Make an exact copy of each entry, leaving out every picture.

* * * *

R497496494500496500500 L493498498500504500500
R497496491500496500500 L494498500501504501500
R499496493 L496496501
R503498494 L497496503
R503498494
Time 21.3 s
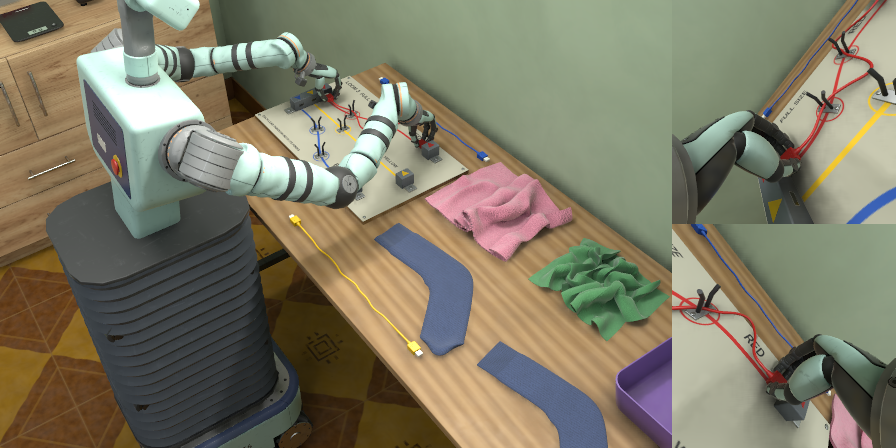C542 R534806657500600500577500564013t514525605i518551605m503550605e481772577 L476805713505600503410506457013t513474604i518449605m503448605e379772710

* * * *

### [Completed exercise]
R497496494500496500500 L493498498500504500500
R497496491500496500500 L494498500501504501500
R499496493 L496496501
R503498494 L497496503
R503498494
Time 21.3 s
C542 R534806657500600500577500564013t514525605i518551605m503550605e481772577 L476805713505600503410506457013t513474604i518449605m503448605e379772710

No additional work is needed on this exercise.